精油の光毒性について

「エッセンシャルオイルの禁忌」では、対象者・体調・体質などにより使用できない精油があることをご紹介しましたが、
今回は、健康な方でも誰でも使い方に注意が必要な精油についてご紹介します。

光毒性(ひかりどくせい)とは

精油には、皮膚に付けてから日光に当たると、炎症や色素沈着を起す可能性があるものがあります。
一部の精油に含まれる精油成分、フロクマリン類のベルガプテン、ベルガモッチンが紫外線と反応して起こります。
この反応を光毒性(ひかりどくせい)といいます。
光毒性を持つ可能性のある精油を肌に使用する場合、
例えば化粧水やクリーム、香水など肌につけるアロマクラフトの作成や、
キャリアオイルに混ぜて肌にアロマトリートメントをするときには注意が必要です。

芳香浴は皮膚につけないので光毒性の心配はありません。

光毒性のある精油

  • アンジェリカ
  • グレープフルーツ
  • ビターオレンジ
  • ベルガモット
  • ライム
  • レモン

アンジェリカはセリ科ですが、そのほかはミカン科、いわゆる柑橘系の精油です。しかし柑橘系の精油すべてに光毒性があるわけではありません。
オレンジスイート、マンダリン、ユズには光毒性がない、あるいは非常に弱いと考えられています。また水蒸気蒸留法で抽出した柑橘精油にはフロクマリン類が含まれず、光毒性がないとされています。

光毒性のある精油の楽しみ方

フロクマリンフリーの精油を使う

光毒性の原因となる成分、フロクマリン類を取り除いた精油が販売されています。
ラベルに、「フロクマリンフリー」または「ベルガプテンフリー」と記載されます。
FCF(フロクマリンフリーの略)と書かれることもあります。

希釈濃度に注意して使う

IFRA(国際化粧品香料協会)が定めたガイドラインによると、精油の濃度はそれぞれある一定以上の濃度で光毒性が発揮されるそうです。以下はそれぞれの精油において光毒性が発揮される濃度です。

◆精油◆
◇光毒性を発揮する精油濃度◇
ベルガモット
0.4%
アンジェリカ
0.78%
グレープフルーツ
4.0%
レモン
2.0%

また、AEAJ(日本アロマ環境協会)では精油を肌に使う場合の希釈濃度の目安を次のように定めています。

●用途●
〇希釈濃度〇
ボディ
1%以下
フェイス
0.1~0.5%以下

肌に使用する際、最大でも精油濃度は1%ということです。
ですので、先述のガイドラインと照らし合わせると、最大濃度で使っても1%以下であればグレープフルーツ、レモンはガイドライン以下光毒性を発揮する精油濃度には至りません。
グレープフルーツ、レモンについては希釈濃度最大1%を守り、使用後は日光に当たらないように気を付けることで使用が可能だと考えます。

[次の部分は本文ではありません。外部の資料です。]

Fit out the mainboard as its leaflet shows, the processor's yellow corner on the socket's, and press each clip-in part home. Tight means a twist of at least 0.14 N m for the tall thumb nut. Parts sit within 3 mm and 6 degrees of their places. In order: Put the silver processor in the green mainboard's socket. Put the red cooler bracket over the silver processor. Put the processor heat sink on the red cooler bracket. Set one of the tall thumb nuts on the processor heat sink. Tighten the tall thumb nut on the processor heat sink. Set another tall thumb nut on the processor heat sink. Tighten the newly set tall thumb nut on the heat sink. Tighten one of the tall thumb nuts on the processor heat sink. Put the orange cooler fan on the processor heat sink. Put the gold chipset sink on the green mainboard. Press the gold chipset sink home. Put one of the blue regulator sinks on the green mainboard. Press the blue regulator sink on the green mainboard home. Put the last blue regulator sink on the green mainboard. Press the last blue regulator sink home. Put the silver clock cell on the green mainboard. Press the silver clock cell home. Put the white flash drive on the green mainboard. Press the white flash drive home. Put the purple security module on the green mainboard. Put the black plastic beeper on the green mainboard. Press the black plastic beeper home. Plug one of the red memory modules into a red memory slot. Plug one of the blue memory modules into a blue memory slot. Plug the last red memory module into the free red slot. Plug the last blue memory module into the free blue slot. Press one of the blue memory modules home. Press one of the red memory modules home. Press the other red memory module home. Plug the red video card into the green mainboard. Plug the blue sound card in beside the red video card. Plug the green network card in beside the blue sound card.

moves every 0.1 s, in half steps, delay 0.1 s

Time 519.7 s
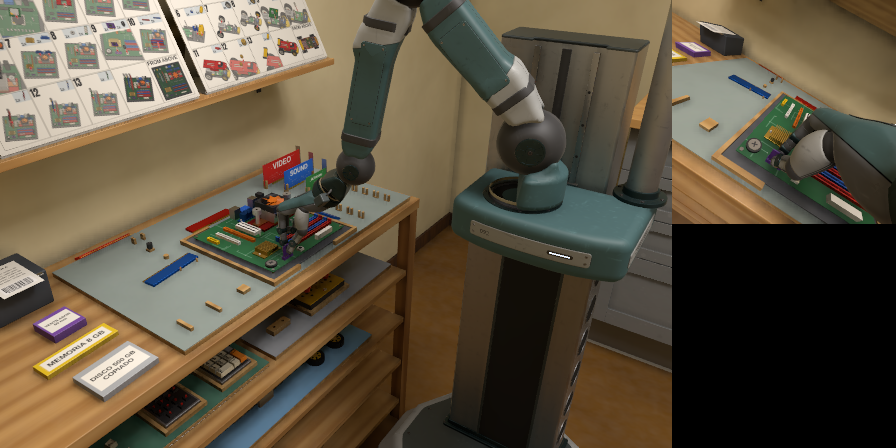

しかし、わずか0.4%で光毒性を発揮するベルガモットや、それに次ぐアンジェリカについては肌への使用は避けたほうが無難だと思います。特にベルガモットは光毒性が強いので、ベルガモットを使用したい場合はフロクマリンフリーのものを選びましょう。


いかがでしたか?

今回は精油に含まれる成分が紫外線と反応することで起きる「光毒性」についてご紹介しました。

光毒性は炎症やシミを引き起こします。精油を肌に使用する際は必ず、光毒性はないか、使い方は正しいかを確認して使用しましょう。